His upbringing was unusual, even by mid-Victorian standards. In his infancy, his intensely pious parents shunned all except the equally devout of their own kind, the Plymouth Brethren. His mother died when Edmund was seven, and her dying wish was that Edmund become a minister of their religion. His father then devoted himself, ultimately without success, to realising this wish. Gosse's career in literature brought him into friendship with such as Swinburne, than whom Gosse's father could hardly have imagined a more unsuitable acquaintance.

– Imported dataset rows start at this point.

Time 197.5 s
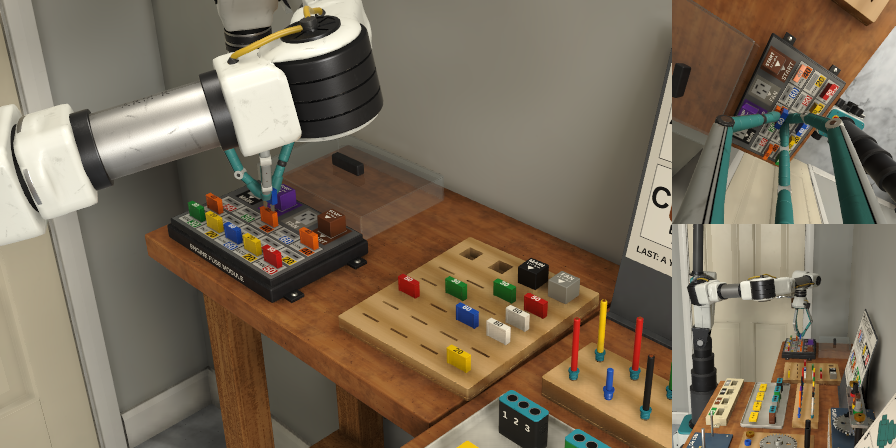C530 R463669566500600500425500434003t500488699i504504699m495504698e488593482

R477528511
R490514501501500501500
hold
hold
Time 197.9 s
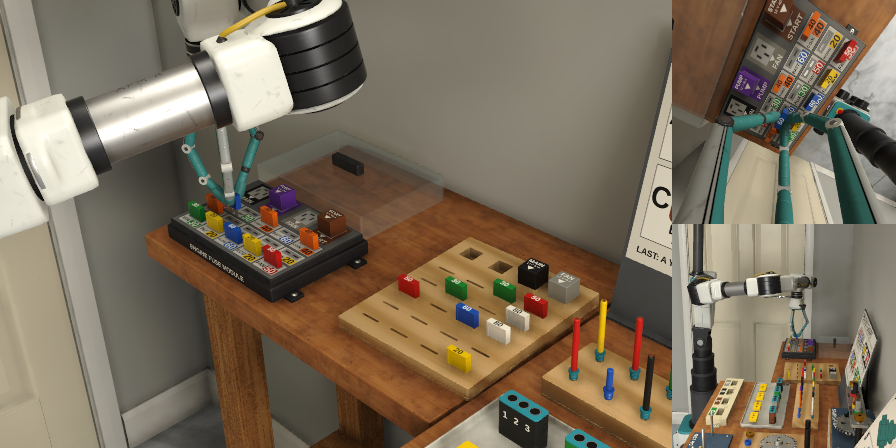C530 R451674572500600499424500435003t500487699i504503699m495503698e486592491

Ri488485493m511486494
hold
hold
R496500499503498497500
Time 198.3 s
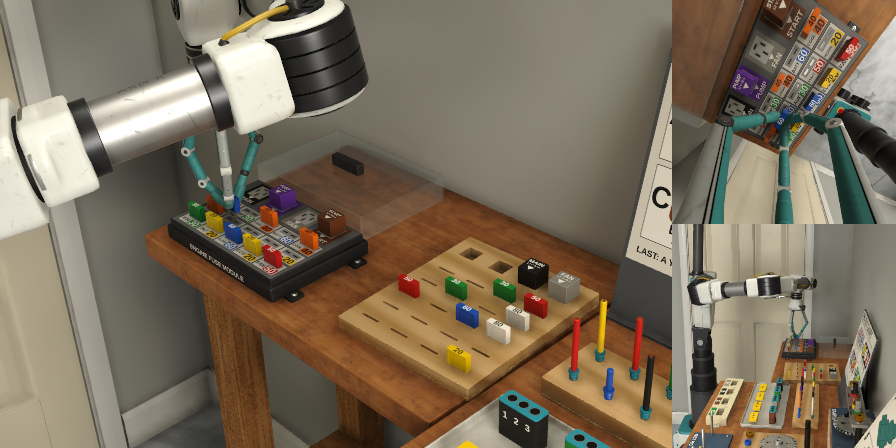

Gosse does clear justice to the affection within his immediate family. He also presents a balanced view of how far his parents realised their talents. He expresses his respect for their achievements - his mother as an evangelistic writer, and his father as one of the greatest marine biologists of the period. On the other hand, he suggests that their piety may have hampered even greater achievement. He suspects that his mother may have stifled a real talent for writing fiction on purely moral grounds ("because it was not true"), and explains - not without sympathy - how his father opposed Darwin's theory of evolution on purely religious grounds, and lost.
The doubts attaching to Father and Son are not of literary quality, but of accuracy. In the preface, Gosse says that he is writing while his memory is "still perfectly vivid", and that "at only one point has there been any tampering with precise facts". However, Ann Thwaite puts forward a very different view in Glimpses of the Wonderful, her excellent biography of Gosse's father. She quotes Edmund as describing his memory as "like a colander", and she relates several minor and some major events in Father and Son in respect of which Edmund is either remembering inaccurately or is being creative with the truth. The answer probably is - one with which Edmund would probably wryly agree - that there is no absolute truth, only greater or lesser.
The book is not unremitting gloom. There are several anecdotes where Gosse displays his subtle, wicked sense of humour, as seen throughout his career.